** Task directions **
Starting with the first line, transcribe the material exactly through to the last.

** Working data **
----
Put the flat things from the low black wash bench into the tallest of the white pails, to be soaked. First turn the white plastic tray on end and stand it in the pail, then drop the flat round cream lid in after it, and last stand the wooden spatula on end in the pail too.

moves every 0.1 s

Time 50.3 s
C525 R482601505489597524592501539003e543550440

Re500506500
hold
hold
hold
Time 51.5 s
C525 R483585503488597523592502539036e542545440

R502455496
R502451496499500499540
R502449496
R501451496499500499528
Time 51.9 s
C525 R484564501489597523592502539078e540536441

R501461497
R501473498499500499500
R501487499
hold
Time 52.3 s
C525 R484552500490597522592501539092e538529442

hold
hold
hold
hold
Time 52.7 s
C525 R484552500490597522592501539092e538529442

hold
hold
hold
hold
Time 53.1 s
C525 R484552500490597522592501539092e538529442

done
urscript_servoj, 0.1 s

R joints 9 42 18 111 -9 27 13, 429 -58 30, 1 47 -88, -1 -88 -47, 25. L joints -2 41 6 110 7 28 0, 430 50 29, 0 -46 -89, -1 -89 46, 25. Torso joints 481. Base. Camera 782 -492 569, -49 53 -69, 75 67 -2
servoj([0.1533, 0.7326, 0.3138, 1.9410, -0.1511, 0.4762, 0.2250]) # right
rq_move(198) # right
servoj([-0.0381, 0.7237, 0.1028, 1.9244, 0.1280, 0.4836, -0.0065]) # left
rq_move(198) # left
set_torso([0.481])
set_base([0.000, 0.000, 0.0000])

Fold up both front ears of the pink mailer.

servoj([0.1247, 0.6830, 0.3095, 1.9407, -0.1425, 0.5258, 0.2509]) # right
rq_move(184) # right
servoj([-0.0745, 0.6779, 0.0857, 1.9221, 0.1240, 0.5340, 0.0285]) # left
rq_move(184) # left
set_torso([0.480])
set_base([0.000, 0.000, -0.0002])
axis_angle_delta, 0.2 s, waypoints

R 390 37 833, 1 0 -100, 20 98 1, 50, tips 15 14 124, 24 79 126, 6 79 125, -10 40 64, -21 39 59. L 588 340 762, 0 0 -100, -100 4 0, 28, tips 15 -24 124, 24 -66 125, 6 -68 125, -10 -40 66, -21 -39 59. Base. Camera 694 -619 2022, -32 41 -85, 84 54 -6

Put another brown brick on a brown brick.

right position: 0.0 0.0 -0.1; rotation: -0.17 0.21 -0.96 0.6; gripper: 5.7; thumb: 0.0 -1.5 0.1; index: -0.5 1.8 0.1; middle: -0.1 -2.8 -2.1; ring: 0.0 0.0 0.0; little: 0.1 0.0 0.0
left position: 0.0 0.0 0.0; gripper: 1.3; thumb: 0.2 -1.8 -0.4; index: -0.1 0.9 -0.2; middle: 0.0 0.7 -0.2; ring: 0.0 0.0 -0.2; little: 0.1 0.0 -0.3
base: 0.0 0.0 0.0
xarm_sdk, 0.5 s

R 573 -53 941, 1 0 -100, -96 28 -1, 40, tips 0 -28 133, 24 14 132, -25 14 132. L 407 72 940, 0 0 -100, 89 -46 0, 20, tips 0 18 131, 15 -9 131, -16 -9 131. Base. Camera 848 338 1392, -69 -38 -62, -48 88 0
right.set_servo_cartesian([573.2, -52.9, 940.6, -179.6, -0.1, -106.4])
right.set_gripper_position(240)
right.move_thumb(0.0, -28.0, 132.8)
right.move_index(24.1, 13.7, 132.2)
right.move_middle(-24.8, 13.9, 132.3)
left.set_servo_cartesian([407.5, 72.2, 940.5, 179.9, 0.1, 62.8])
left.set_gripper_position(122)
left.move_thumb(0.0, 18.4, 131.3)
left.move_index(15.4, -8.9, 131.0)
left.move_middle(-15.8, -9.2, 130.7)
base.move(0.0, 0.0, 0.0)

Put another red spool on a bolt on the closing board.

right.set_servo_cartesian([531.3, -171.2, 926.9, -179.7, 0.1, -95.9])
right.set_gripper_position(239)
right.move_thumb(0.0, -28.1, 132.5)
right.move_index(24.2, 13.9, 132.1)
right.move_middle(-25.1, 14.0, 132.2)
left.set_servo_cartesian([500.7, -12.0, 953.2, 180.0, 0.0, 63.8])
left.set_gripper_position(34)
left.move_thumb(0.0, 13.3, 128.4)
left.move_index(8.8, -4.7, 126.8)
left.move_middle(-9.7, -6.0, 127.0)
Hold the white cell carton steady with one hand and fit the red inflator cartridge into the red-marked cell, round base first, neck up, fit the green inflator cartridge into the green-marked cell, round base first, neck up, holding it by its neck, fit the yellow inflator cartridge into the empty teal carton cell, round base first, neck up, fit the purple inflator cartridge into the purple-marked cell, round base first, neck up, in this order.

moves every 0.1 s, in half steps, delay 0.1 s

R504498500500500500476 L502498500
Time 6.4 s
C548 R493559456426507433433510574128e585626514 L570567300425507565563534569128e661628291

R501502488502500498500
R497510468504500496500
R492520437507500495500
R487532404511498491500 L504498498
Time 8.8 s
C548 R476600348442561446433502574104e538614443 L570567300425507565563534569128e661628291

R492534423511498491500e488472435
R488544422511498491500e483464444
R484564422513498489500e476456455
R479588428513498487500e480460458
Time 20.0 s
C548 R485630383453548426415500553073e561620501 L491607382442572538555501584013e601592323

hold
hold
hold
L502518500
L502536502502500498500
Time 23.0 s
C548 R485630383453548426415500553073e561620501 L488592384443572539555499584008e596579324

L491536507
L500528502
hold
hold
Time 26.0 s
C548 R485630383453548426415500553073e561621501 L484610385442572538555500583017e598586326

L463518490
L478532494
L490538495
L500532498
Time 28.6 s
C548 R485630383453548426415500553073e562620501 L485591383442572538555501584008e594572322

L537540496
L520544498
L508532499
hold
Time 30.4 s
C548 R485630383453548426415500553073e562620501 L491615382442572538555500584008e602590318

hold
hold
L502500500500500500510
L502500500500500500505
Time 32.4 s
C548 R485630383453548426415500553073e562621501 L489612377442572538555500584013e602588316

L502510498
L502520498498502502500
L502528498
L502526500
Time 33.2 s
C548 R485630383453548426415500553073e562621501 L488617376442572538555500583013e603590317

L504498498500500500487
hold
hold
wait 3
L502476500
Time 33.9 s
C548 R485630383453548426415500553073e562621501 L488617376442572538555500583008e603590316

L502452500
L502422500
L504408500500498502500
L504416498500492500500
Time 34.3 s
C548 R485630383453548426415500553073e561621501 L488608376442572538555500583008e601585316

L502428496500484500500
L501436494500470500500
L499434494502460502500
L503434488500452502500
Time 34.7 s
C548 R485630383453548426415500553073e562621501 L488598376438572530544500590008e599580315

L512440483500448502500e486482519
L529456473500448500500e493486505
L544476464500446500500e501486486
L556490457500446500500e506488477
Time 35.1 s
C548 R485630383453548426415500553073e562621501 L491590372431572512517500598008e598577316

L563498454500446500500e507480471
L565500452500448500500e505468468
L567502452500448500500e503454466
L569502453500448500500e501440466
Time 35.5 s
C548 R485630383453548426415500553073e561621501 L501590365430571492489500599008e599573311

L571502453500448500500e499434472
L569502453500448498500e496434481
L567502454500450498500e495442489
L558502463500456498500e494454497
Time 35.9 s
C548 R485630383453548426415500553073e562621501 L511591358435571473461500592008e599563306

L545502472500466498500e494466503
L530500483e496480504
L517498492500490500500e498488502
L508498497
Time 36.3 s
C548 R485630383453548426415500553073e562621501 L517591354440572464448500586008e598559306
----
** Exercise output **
Put the flat things from the low black wash bench into the tallest of the white pails, to be soaked. First turn the white plastic tray on end and stand it in the pail, then drop the flat round cream lid in after it, and last stand the wooden spatula on end in the pail too.

moves every 0.1 s

Time 50.3 s
C525 R482601505489597524592501539003e543550440

Re500506500
hold
hold
hold
Time 51.5 s
C525 R483585503488597523592502539036e542545440

R502455496
R502451496499500499540
R502449496
R501451496499500499528
Time 51.9 s
C525 R484564501489597523592502539078e540536441

R501461497
R501473498499500499500
R501487499
hold
Time 52.3 s
C525 R484552500490597522592501539092e538529442

hold
hold
hold
hold
Time 52.7 s
C525 R484552500490597522592501539092e538529442

hold
hold
hold
hold
Time 53.1 s
C525 R484552500490597522592501539092e538529442

done
urscript_servoj, 0.1 s

R joints 9 42 18 111 -9 27 13, 429 -58 30, 1 47 -88, -1 -88 -47, 25. L joints -2 41 6 110 7 28 0, 430 50 29, 0 -46 -89, -1 -89 46, 25. Torso joints 481. Base. Camera 782 -492 569, -49 53 -69, 75 67 -2
servoj([0.1533, 0.7326, 0.3138, 1.9410, -0.1511, 0.4762, 0.2250]) # right
rq_move(198) # right
servoj([-0.0381, 0.7237, 0.1028, 1.9244, 0.1280, 0.4836, -0.0065]) # left
rq_move(198) # left
set_torso([0.481])
set_base([0.000, 0.000, 0.0000])

Fold up both front ears of the pink mailer.

servoj([0.1247, 0.6830, 0.3095, 1.9407, -0.1425, 0.5258, 0.2509]) # right
rq_move(184) # right
servoj([-0.0745, 0.6779, 0.0857, 1.9221, 0.1240, 0.5340, 0.0285]) # left
rq_move(184) # left
set_torso([0.480])
set_base([0.000, 0.000, -0.0002])
axis_angle_delta, 0.2 s, waypoints

R 390 37 833, 1 0 -100, 20 98 1, 50, tips 15 14 124, 24 79 126, 6 79 125, -10 40 64, -21 39 59. L 588 340 762, 0 0 -100, -100 4 0, 28, tips 15 -24 124, 24 -66 125, 6 -68 125, -10 -40 66, -21 -39 59. Base. Camera 694 -619 2022, -32 41 -85, 84 54 -6

Put another brown brick on a brown brick.

right position: 0.0 0.0 -0.1; rotation: -0.17 0.21 -0.96 0.6; gripper: 5.7; thumb: 0.0 -1.5 0.1; index: -0.5 1.8 0.1; middle: -0.1 -2.8 -2.1; ring: 0.0 0.0 0.0; little: 0.1 0.0 0.0
left position: 0.0 0.0 0.0; gripper: 1.3; thumb: 0.2 -1.8 -0.4; index: -0.1 0.9 -0.2; middle: 0.0 0.7 -0.2; ring: 0.0 0.0 -0.2; little: 0.1 0.0 -0.3
base: 0.0 0.0 0.0
xarm_sdk, 0.5 s

R 573 -53 941, 1 0 -100, -96 28 -1, 40, tips 0 -28 133, 24 14 132, -25 14 132. L 407 72 940, 0 0 -100, 89 -46 0, 20, tips 0 18 131, 15 -9 131, -16 -9 131. Base. Camera 848 338 1392, -69 -38 -62, -48 88 0
right.set_servo_cartesian([573.2, -52.9, 940.6, -179.6, -0.1, -106.4])
right.set_gripper_position(240)
right.move_thumb(0.0, -28.0, 132.8)
right.move_index(24.1, 13.7, 132.2)
right.move_middle(-24.8, 13.9, 132.3)
left.set_servo_cartesian([407.5, 72.2, 940.5, 179.9, 0.1, 62.8])
left.set_gripper_position(122)
left.move_thumb(0.0, 18.4, 131.3)
left.move_index(15.4, -8.9, 131.0)
left.move_middle(-15.8, -9.2, 130.7)
base.move(0.0, 0.0, 0.0)

Put another red spool on a bolt on the closing board.

right.set_servo_cartesian([531.3, -171.2, 926.9, -179.7, 0.1, -95.9])
right.set_gripper_position(239)
right.move_thumb(0.0, -28.1, 132.5)
right.move_index(24.2, 13.9, 132.1)
right.move_middle(-25.1, 14.0, 132.2)
left.set_servo_cartesian([500.7, -12.0, 953.2, 180.0, 0.0, 63.8])
left.set_gripper_position(34)
left.move_thumb(0.0, 13.3, 128.4)
left.move_index(8.8, -4.7, 126.8)
left.move_middle(-9.7, -6.0, 127.0)
Hold the white cell carton steady with one hand and fit the red inflator cartridge into the red-marked cell, round base first, neck up, fit the green inflator cartridge into the green-marked cell, round base first, neck up, holding it by its neck, fit the yellow inflator cartridge into the empty teal carton cell, round base first, neck up, fit the purple inflator cartridge into the purple-marked cell, round base first, neck up, in this order.

moves every 0.1 s, in half steps, delay 0.1 s

R504498500500500500476 L502498500
Time 6.4 s
C548 R493559456426507433433510574128e585626514 L570567300425507565563534569128e661628291

R501502488502500498500
R497510468504500496500
R492520437507500495500
R487532404511498491500 L504498498
Time 8.8 s
C548 R476600348442561446433502574104e538614443 L570567300425507565563534569128e661628291

R492534423511498491500e488472435
R488544422511498491500e483464444
R484564422513498489500e476456455
R479588428513498487500e480460458
Time 20.0 s
C548 R485630383453548426415500553073e561620501 L491607382442572538555501584013e601592323

hold
hold
hold
L502518500
L502536502502500498500
Time 23.0 s
C548 R485630383453548426415500553073e561620501 L488592384443572539555499584008e596579324

L491536507
L500528502
hold
hold
Time 26.0 s
C548 R485630383453548426415500553073e561621501 L484610385442572538555500583017e598586326

L463518490
L478532494
L490538495
L500532498
Time 28.6 s
C548 R485630383453548426415500553073e562620501 L485591383442572538555501584008e594572322

L537540496
L520544498
L508532499
hold
Time 30.4 s
C548 R485630383453548426415500553073e562620501 L491615382442572538555500584008e602590318

hold
hold
L502500500500500500510
L502500500500500500505
Time 32.4 s
C548 R485630383453548426415500553073e562621501 L489612377442572538555500584013e602588316

L502510498
L502520498498502502500
L502528498
L502526500
Time 33.2 s
C548 R485630383453548426415500553073e562621501 L488617376442572538555500583013e603590317

L504498498500500500487
hold
hold
wait 3
L502476500
Time 33.9 s
C548 R485630383453548426415500553073e562621501 L488617376442572538555500583008e603590316

L502452500
L502422500
L504408500500498502500
L504416498500492500500
Time 34.3 s
C548 R485630383453548426415500553073e561621501 L488608376442572538555500583008e601585316

L502428496500484500500
L501436494500470500500
L499434494502460502500
L503434488500452502500
Time 34.7 s
C548 R485630383453548426415500553073e562621501 L488598376438572530544500590008e599580315

L512440483500448502500e486482519
L529456473500448500500e493486505
L544476464500446500500e501486486
L556490457500446500500e506488477
Time 35.1 s
C548 R485630383453548426415500553073e562621501 L491590372431572512517500598008e598577316

L563498454500446500500e507480471
L565500452500448500500e505468468
L567502452500448500500e503454466
L569502453500448500500e501440466
Time 35.5 s
C548 R485630383453548426415500553073e561621501 L501590365430571492489500599008e599573311

L571502453500448500500e499434472
L569502453500448498500e496434481
L567502454500450498500e495442489
L558502463500456498500e494454497
Time 35.9 s
C548 R485630383453548426415500553073e562621501 L511591358435571473461500592008e599563306

L545502472500466498500e494466503
L530500483e496480504
L517498492500490500500e498488502
L508498497
Time 36.3 s
C548 R485630383453548426415500553073e562621501 L517591354440572464448500586008e598559306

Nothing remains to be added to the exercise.